Whirlwind. This week has been just that.
I self-published a book that I never wanted to self-publish. It was just a little something I wrote during one of the most challenging times of my life as a mom. My writers group encouraged creating a product to add to my site and I thought, why not? So I dusted off the incredibly raw study I wrote at the beginning of 2018 and jumped into the self-publishing realm.
May 1st I birthed that baby into the world and to say the least, I am humbled by the goodness of God. I am so overwhelmed by the likes, shares, and comments by friends, acquaintances, and total strangers.
Launch day was something I didn’t want to put too much thought into. At first, I just wanted the day to happen without too much fanfare. But I knew I would regret not celebrating this little why not of a book. So, I began my day at the zoo with my daughter’s kindergarten, then had lunch with a few friends. That’s all I had planned and I was good with that.
God had a little fanfare of His own.
I walked out of the house that morning and my favorite flower had bloomed. I carried purple irises in my wedding and we just happen to have tiny purple irises at the bottom of our front steps. Just one iris bloomed for me that morning. This little wink from God reminded me that He has been with me from the beginning.
I relished my time with my kindergartner at the zoo. This was her first zoo experience (that she remembers) so watching her excitement while a massive giraffe licked food from my hand was priceless. It made me so thankful that I took the time, in an already busy day to be there with her. This was a hug from God who pressed into me five years ago, to step away from the busyness and to cherish my family more.
Lunch with a few friends who have been my little cheering section through the past year was all I needed to end my day. I so appreciated their thoughts and feedback on my manuscript as well as being genuinely excited for me. I moved here almost two years ago. God placed each of them in my life for a significant reason. A reminder that His plans are always better than mine.

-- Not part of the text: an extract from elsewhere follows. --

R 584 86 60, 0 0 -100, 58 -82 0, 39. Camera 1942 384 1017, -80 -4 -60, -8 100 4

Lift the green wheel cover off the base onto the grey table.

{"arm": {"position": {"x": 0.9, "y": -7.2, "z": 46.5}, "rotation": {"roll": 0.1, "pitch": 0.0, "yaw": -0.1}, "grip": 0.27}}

After everyone left and my kiddos arrived home from school, I went to my room, shut the door and laid down. I needed some time to breathe and reflect. I opened up Facebook and someone I didn’t even know posted this to my timeline.
Somehow my why not book is on a list. A list that says its a #1 New Release. I don’t know how it qualifies to be there, but I don’t really care. Its on a list that I never in a million years thought would happen. I am glad God reminds me because I often forget, “Now to him who is able to do above and beyond all that we ask or think according to the power that works in us”.(Ephesians 3:20)
Two days later this why not is still at the top of that list.
Friends, don’t be afraid to ask “Why not?” If you feel God has gifted you in an area of your life and you have yet to take the steps to pursue it then, why not? You have nothing to lose and so much to gain because you will see God taking that little why not above and beyond all you could ask or think.
Thank you for all of your support. I can’t wait to see where this why not book will go next.